The irony of the matter is, all this could have been avoided months ago — if people had really wanted to. Early last May, Prof. Ricardo de Ungria — a renowned poet, academic, and chair of our National Committee for Literary Arts in the NCCA — sent up a letter to Dr. Labrador and to president Nestor Jardin of the CCP to propose ways of avoiding these unseemly and embarrassing situations. He proposed a review and an overhaul of the NAA selection process. Among others, Ricky (also an NCCA commissioner, by the way, and someone privy to the process at all levels) suggested that a fixed cap on the number of National Artists be maintained; that only living artists be so honored; that other awards — not the NA — be created or considered for some other categories. More specifically, and I quote:
“… Isn’t it time to lift the veil of secrecy that seems to shroud the selection process from the public eye? I am not sure if the present process really lessens, much less prevents, the ‘lobbying’ for certain nominees…. An award as prestigious and prominent as the National Artists Award probably deserves more public scrutiny and debate than what we have now….
“While the President of the Philippines retains the prerogative — and this is the potential and inherent tragedy in the selection process — to appoint his/her candidate as National Artists, it remains incumbent upon the joint Boards of the CCP and NCCA to respectfully remind the President, when they submit the list of awardees to the President for ‘confirmation, proclamation and conferral,’ to desist from exercising such executive prerogative as it is only counterproductive and demeaning to the entire selection process, foisting only ill will and acrimony among members of the arts communities and making pariahs of these ‘backdoor National Artists’ who shall forever be treated with scorn and disdain by their fellow artists.”

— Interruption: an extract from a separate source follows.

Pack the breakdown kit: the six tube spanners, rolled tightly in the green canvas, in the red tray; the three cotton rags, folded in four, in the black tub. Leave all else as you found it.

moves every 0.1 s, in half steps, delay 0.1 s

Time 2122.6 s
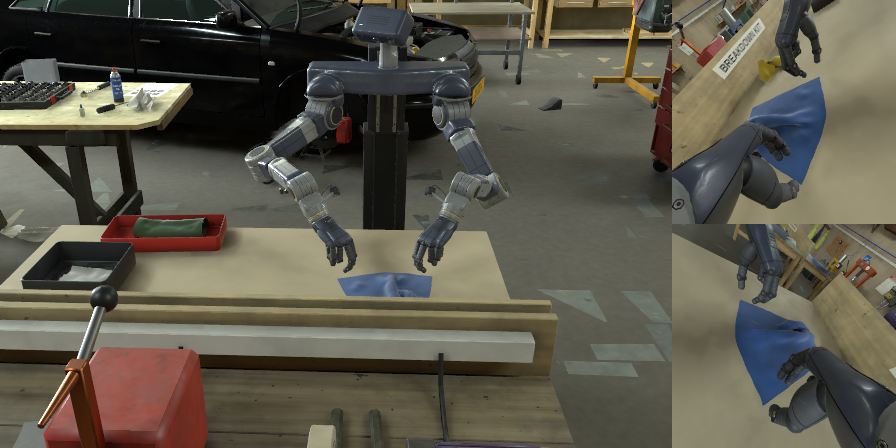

I’m not surprised that Prof. de Ungria’s proposals weren’t acted upon. It would have meant shutting the door on the only way by which the proper judgment of one’s peers could be avoided. (You can find the full text of de Ungria’s letter on my blog at www.penmanila.net.)
“Magaling siya” was Executive Secretary Eduardo Ermita’s defense of one appointment. Magaling nga, I’d have to admit. That person got to be a National Artist without going through hoops of fire.
I hope they bestow these awards the same way they were arrived at — through the backdoor — if they want to avert an embarrassing boycott and picket of the ceremonies by the real and reputable NAs.